What will Dale Farm look like if it is evicted?

Basildon Council to concede Dale Farm eviction will be partial

A fortnight after the unexpected reprieve of the Dale Farm community in the fight to save their homes from a forced eviction, the High Court will deliver two key judgements on the future of Dale Farm.

The first, expected on Monday, will determine the extent to which Basildon Council can implement a full eviction at Dale Farm. The second, expected by Tuesday at noon, will decide whether a judicial review questioning the legality of the entire eviction will be heard.

The former challenges Basildon Council’s right to a total clearance of Dale Farm. The hearing in front of the High Court may even be cancelled as Basildon Council is likely to concede that all of the fences, walls, and walkways along with certain caravans, buildings and concrete, cannot legally be removed in the eviction – either because the structures pre-date the families’ purchase of Dale Farm, or because they were not covered by the Council’s enforcement notices. The details of this will be confirmed on Monday.
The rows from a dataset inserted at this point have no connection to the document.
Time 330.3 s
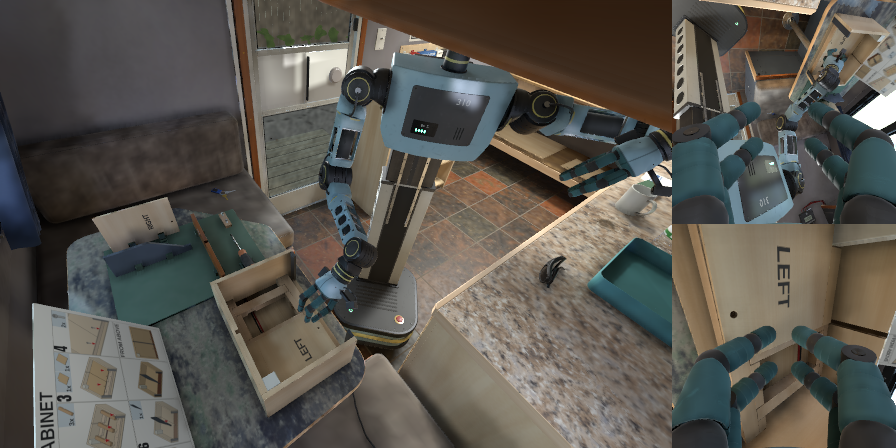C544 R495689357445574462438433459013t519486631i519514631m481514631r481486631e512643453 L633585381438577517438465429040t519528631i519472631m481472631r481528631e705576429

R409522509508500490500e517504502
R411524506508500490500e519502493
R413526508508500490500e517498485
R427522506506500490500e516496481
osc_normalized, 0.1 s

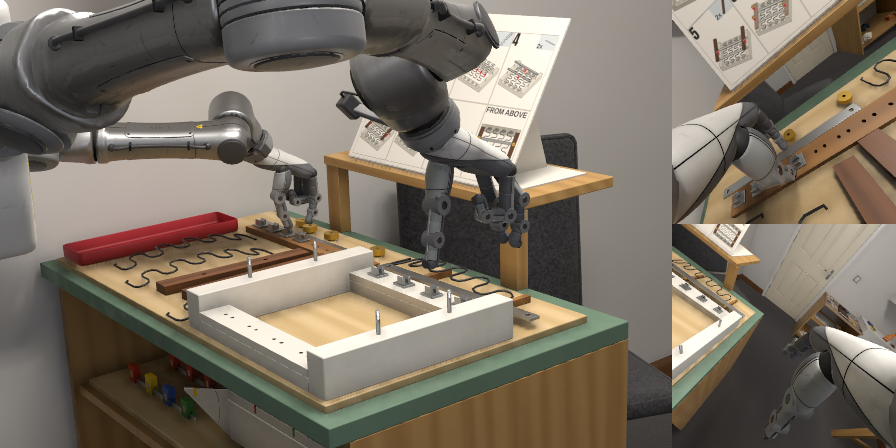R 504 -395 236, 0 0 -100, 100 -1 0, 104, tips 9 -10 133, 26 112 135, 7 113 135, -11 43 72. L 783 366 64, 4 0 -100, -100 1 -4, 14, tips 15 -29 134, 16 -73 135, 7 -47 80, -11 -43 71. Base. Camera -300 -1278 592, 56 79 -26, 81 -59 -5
Basildon Council must then decide whether to spend £18 million on a partial eviction, given that cheap, peaceful solutions remain.  They have been offered free land and funding to provide alternative Traveller pitches to resettle Dale Farm residents [1], who have said all along they would gladly move as long as they had somewhere to go.

Dale Farm resident, Kathleen McCarthy, said “This will leave Dale Farm as a patchwork of concrete and fences, not the greenbelt the Council are claiming it will be. Where are we supposed to go? They are separating families and ruining so many lives here, and for what? To turn Dale Farm back into a scrapyard.

Mr Justice Ouseley, who is currently hearing the Dale Farm application for a judicial review in the High Court, ordered the eviction of the Hovefields Traveller site, also in Basildon, in September 2010 on the basis that it was greenbelt land. The site has since become a rubbish dump. [2]

Concern has also been expressed about what will happen to the residents of Dale Farm after an eviction. Many of the residents are elderly and in ill-health, relying upon their neighbours and extended family to care for them. Others are families with young children, who may end up living by the roadside if evicted. One of the residents gave birth to a baby boy last week – he faces an uncertain future. All of the Dale Farm residents have applied for homeless status from the Council in anticipation of being evicted from their homes.

The Dale Farm community is likely to face hostility elsewhere. A leaked email circulated to all Service and Executive Directors within a nearby council in anticipation of the eviction has stated “Encourage your staff to act as the Council’s eyes and ears for any suspicious activity over the coming weeks”. [3] Recent reports also suggest Dale Farm residents could end up in parking lots.

Dale Farm supporter, Ali Saunders, said “This is a lose lose situation – the Dale Farm residents will be made homeless, taxpayers’ money will be further wasted and the Council will create a scrapyard out of a community. It’s time for the Council to return to negotiations.”

The proceedings for the judicial reviews will continue from Monday at 2.15 pm in Court Room 3.
[1] https://dalefarm.files.wordpress.com/2011/09/110831-richard-howitt-mep-3.pdfhttps://dalefarm.wordpress.com/2011/10/01/council-claims-newts-stand-in-the-way-of-dale-farm-solution/

[2] http://news.sky.com/home/uk-news/article/16076105

[3] Full text of email available upon request.